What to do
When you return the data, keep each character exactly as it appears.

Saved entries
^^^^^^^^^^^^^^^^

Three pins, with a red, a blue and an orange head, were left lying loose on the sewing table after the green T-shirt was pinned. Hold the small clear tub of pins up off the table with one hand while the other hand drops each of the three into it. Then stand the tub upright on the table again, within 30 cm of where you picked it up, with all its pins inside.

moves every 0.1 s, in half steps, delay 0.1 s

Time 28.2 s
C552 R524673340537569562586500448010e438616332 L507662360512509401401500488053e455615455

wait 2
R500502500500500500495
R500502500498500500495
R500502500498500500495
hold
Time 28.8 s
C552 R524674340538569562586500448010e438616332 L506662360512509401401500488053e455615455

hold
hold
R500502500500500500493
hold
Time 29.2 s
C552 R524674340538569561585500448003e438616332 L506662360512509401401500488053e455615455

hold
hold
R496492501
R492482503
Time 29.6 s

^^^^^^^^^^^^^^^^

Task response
Three pins, with a red, a blue and an orange head, were left lying loose on the sewing table after the green T-shirt was pinned. Hold the small clear tub of pins up off the table with one hand while the other hand drops each of the three into it. Then stand the tub upright on the table again, within 30 cm of where you picked it up, with all its pins inside.

moves every 0.1 s, in half steps, delay 0.1 s

Time 28.2 s
C552 R524673340537569562586500448010e438616332 L507662360512509401401500488053e455615455

wait 2
R500502500500500500495
R500502500498500500495
R500502500498500500495
hold
Time 28.8 s
C552 R524674340538569562586500448010e438616332 L506662360512509401401500488053e455615455

hold
hold
R500502500500500500493
hold
Time 29.2 s
C552 R524674340538569561585500448003e438616332 L506662360512509401401500488053e455615455

hold
hold
R496492501
R492482503
Time 29.6 s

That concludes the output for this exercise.